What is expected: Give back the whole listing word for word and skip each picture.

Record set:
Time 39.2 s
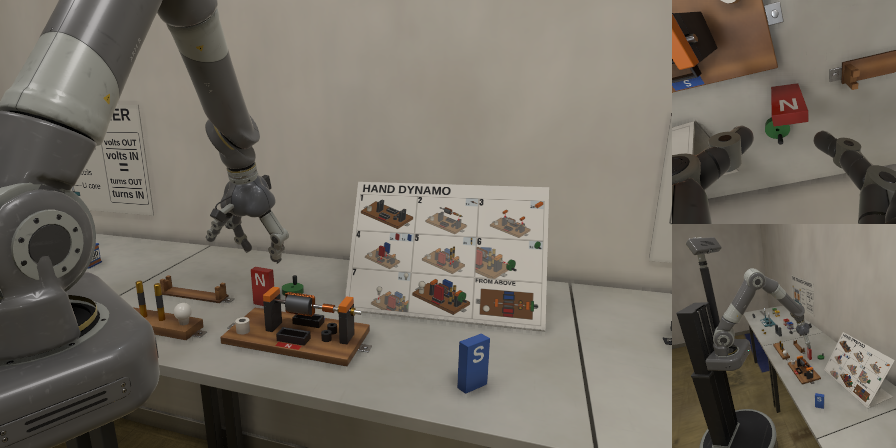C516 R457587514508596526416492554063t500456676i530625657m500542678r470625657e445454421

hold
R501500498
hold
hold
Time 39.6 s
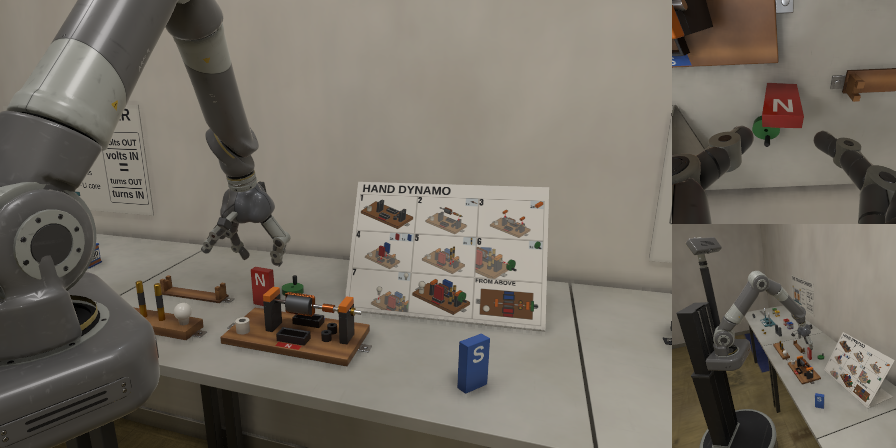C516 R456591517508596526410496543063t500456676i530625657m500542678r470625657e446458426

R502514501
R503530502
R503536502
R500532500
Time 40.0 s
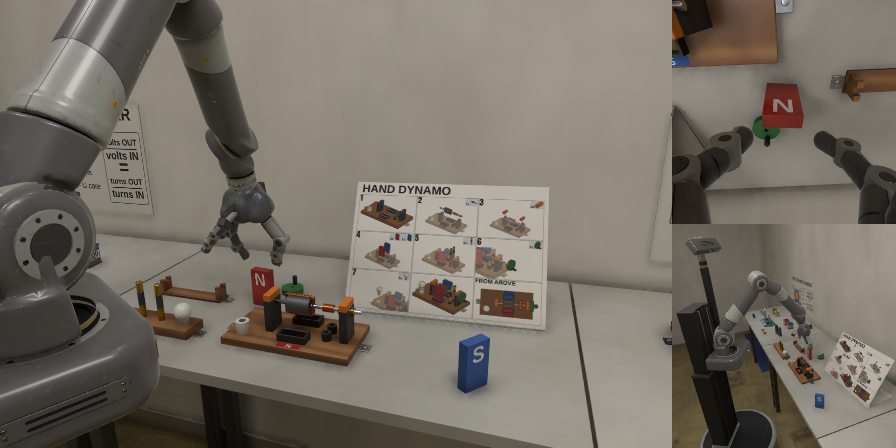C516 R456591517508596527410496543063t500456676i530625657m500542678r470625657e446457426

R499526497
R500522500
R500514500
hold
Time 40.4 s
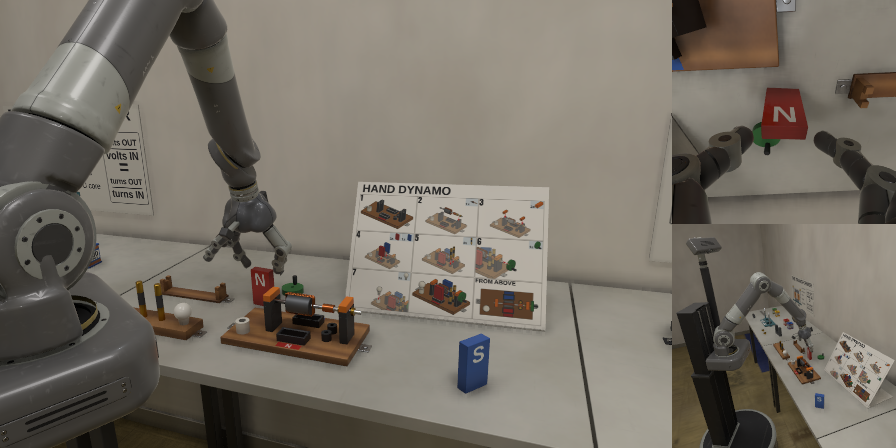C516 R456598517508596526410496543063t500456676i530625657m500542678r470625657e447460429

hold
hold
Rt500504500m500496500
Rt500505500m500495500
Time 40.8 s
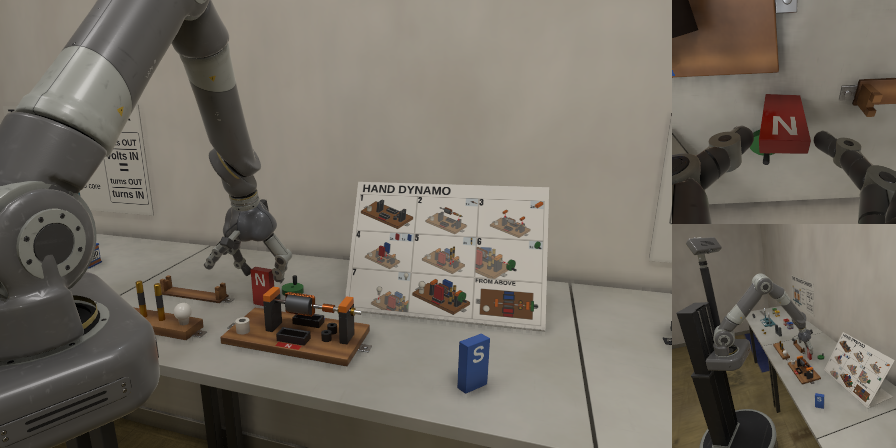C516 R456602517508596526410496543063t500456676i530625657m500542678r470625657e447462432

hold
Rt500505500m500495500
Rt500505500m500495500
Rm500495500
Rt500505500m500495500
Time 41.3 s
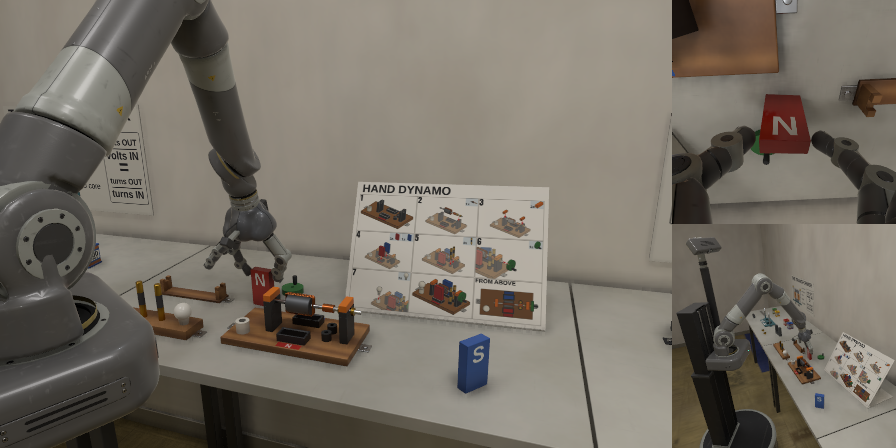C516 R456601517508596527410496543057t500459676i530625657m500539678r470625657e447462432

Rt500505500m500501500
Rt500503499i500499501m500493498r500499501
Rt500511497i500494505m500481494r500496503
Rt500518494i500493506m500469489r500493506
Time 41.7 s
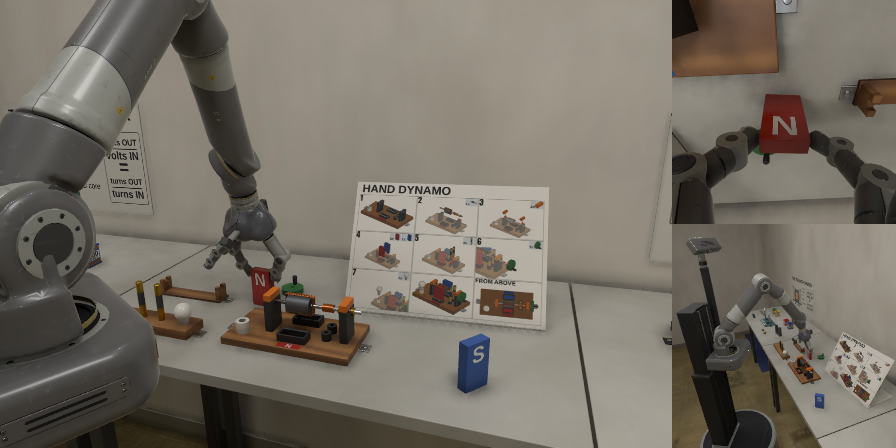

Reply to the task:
Time 39.2 s
C516 R457587514508596526416492554063t500456676i530625657m500542678r470625657e445454421

hold
R501500498
hold
hold
Time 39.6 s
C516 R456591517508596526410496543063t500456676i530625657m500542678r470625657e446458426

R502514501
R503530502
R503536502
R500532500
Time 40.0 s
C516 R456591517508596527410496543063t500456676i530625657m500542678r470625657e446457426

R499526497
R500522500
R500514500
hold
Time 40.4 s
C516 R456598517508596526410496543063t500456676i530625657m500542678r470625657e447460429

hold
hold
Rt500504500m500496500
Rt500505500m500495500
Time 40.8 s
C516 R456602517508596526410496543063t500456676i530625657m500542678r470625657e447462432

hold
Rt500505500m500495500
Rt500505500m500495500
Rm500495500
Rt500505500m500495500
Time 41.3 s
C516 R456601517508596527410496543057t500459676i530625657m500539678r470625657e447462432

Rt500505500m500501500
Rt500503499i500499501m500493498r500499501
Rt500511497i500494505m500481494r500496503
Rt500518494i500493506m500469489r500493506
Time 41.7 s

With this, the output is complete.